OK, we get around 88% of accuracy with this simple model. Let’s try the same validation technique to check the performance of a RandomForestClassifier:

from sklearn.ensemble import RandomForestClassifier
result = cross_validate(RandomForestClassifier(n_estimators=100,n_jobs=-1), data[predictors], y=data[target], groups=data.icao, scoring="accuracy", cv=GroupKFold(), n_jobs=-1)
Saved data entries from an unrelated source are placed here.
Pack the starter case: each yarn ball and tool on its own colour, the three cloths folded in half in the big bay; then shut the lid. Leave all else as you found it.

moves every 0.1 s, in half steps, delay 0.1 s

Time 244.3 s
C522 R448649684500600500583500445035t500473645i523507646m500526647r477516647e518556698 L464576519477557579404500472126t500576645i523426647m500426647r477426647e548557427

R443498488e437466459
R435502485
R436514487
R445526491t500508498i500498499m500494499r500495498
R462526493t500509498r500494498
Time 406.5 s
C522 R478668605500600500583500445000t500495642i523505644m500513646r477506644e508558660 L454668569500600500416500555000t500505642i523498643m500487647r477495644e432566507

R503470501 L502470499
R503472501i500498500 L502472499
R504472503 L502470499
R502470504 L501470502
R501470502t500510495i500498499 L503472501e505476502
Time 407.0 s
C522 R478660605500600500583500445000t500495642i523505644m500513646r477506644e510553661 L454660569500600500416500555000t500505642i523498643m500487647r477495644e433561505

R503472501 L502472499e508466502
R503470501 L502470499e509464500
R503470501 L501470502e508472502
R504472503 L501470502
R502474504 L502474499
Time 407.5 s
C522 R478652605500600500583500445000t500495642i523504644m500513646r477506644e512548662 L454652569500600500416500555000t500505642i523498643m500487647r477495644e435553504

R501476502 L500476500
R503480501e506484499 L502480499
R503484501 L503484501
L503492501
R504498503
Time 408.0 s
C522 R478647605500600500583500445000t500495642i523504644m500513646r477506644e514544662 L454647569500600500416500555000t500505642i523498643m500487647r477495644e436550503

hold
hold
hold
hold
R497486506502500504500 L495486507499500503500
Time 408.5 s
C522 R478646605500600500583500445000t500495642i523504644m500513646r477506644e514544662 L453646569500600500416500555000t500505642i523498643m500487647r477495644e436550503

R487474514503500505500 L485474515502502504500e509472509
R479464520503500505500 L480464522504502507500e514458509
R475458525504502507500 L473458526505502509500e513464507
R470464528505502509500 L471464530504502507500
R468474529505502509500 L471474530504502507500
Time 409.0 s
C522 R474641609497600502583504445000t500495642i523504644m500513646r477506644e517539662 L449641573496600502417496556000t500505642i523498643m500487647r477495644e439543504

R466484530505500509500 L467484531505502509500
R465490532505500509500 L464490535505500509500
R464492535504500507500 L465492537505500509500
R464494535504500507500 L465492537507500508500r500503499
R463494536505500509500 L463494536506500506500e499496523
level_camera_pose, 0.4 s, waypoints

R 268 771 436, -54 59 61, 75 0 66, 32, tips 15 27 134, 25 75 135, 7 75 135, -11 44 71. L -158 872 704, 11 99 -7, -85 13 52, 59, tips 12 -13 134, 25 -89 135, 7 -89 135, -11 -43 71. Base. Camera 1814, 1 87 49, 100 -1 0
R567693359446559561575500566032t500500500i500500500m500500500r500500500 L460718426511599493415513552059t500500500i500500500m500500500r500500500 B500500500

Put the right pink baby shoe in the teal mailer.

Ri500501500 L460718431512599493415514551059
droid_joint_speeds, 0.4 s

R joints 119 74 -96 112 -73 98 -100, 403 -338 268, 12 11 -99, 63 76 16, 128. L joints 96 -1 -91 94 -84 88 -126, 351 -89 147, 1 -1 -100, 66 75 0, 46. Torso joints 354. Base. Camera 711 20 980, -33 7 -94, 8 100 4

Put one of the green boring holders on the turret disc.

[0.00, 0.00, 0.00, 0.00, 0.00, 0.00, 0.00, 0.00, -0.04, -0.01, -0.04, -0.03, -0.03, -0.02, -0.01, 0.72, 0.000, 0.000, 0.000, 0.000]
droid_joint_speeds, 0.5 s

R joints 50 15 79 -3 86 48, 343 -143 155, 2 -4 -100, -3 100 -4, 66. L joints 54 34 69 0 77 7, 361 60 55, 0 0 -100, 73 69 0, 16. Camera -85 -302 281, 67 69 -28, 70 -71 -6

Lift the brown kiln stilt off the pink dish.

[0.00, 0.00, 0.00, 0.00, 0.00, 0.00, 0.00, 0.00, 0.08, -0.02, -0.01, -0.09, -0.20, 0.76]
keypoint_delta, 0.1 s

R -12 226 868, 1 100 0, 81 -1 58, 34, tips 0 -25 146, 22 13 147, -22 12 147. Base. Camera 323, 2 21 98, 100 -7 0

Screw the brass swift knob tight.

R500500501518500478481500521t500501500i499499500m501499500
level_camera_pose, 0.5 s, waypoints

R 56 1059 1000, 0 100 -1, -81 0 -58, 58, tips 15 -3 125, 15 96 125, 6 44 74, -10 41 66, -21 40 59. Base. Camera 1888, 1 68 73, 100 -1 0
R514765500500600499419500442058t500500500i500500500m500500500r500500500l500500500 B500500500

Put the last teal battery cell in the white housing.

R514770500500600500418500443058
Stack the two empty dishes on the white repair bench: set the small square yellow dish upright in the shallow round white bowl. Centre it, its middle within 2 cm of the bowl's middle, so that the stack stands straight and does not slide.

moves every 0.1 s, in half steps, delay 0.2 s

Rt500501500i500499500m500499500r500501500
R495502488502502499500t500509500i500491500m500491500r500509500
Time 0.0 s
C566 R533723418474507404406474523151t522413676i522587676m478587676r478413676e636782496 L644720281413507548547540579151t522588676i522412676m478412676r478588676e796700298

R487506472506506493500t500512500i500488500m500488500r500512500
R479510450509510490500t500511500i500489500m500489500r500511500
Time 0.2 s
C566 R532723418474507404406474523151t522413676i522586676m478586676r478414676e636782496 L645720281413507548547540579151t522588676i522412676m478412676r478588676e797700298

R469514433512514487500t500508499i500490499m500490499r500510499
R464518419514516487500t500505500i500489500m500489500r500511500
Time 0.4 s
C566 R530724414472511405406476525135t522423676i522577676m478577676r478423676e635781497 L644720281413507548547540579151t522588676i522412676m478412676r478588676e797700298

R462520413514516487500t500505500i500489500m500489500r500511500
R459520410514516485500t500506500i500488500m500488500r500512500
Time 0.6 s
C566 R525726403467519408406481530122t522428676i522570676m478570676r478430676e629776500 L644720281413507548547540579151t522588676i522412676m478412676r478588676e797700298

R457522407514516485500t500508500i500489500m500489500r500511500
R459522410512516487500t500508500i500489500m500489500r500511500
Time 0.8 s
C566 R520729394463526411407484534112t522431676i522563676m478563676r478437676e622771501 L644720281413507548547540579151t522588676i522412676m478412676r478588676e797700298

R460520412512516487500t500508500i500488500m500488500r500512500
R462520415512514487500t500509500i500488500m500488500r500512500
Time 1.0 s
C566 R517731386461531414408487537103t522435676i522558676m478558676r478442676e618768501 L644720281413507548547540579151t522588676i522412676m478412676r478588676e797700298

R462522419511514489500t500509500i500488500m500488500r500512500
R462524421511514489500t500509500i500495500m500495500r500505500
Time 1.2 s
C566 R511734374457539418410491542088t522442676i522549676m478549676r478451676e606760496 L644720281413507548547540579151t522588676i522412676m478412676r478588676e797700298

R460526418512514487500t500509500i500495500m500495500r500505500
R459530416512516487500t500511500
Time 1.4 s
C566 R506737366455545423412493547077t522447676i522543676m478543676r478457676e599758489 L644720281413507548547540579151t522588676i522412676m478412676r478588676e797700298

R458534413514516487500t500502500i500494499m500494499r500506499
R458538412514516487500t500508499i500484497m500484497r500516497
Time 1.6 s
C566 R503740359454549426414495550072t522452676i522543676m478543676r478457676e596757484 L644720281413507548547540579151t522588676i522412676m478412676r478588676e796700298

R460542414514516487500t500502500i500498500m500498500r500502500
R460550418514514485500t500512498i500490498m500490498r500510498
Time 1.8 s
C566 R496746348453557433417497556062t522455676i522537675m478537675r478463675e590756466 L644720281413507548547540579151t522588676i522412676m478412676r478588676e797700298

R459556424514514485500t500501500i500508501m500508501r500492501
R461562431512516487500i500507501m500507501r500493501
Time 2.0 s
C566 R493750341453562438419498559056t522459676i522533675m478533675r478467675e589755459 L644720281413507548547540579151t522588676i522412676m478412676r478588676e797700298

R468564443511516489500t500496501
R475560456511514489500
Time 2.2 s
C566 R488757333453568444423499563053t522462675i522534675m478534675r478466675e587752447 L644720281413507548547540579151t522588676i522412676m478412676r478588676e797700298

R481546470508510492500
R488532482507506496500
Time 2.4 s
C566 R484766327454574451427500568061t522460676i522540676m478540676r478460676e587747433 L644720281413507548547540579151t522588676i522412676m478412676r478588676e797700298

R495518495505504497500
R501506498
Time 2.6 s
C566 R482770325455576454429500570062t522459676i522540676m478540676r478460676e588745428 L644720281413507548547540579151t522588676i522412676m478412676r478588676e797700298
# Print average accuracy score
result["test_score"].mean()
0.9328457768685647

Nice, with ~93% accuracy that looks even better. So let’s go ahead and train the classifiers on our data. In order to additionally guarantee temporal independence, we split the data set into the years 2005 (for training) and 2006 (for testing):

data_train = data[data.time.dt.year==2005]
data_test  = data[data.time.dt.year==2006]
predictors = ["IR_016","IR_039","IR_087","IR_097","IR_108","IR_120","IR_134","VIS006","VIS008","WV_062","WV_073","dem"]
target     = "cloudcover"

rf_model = RandomForestClassifier(n_estimators=100,n_jobs=-1)
rf_model.fit(data_train[predictors], data_train[target])
print(rf_model.score(data_test[predictors], data_test[target]))

kn_model = KNeighborsClassifier(n_neighbors=5,n_jobs=-1)
kn_model.fit(data_train[predictors], data_train[target])
print(kn_model.score(data_test[predictors], data_test[target]))
0.910585895670797
0.8617485084901331

We see that both models trained on data from 2005 reach good scores (RF: 91% and KN: 86%) for the test data from 2006.

We can now save our models for later use:

import joblib

joblib.dump(rf_model,"rf_classifier.model")
joblib.dump(kn_model,"kn_classifier.model")
['kn_classifier.model']

Task

Design and train an ML model suitable to build a cloud mask (cloudy yes/no) based on the provided MSG data. Don’t forget to enhance your model via hyperparameter tuning and feature selection.